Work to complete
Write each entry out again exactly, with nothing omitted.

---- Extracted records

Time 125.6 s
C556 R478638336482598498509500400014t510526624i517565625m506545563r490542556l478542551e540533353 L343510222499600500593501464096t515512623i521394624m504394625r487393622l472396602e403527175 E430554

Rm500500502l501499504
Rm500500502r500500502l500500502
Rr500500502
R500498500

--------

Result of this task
Time 125.6 s
C556 R478638336482598498509500400014t510526624i517565625m506545563r490542556l478542551e540533353 L343510222499600500593501464096t515512623i521394624m504394625r487393622l472396602e403527175 E430554

Rm500500502l501499504
Rm500500502r500500502l500500502
Rr500500502
R500498500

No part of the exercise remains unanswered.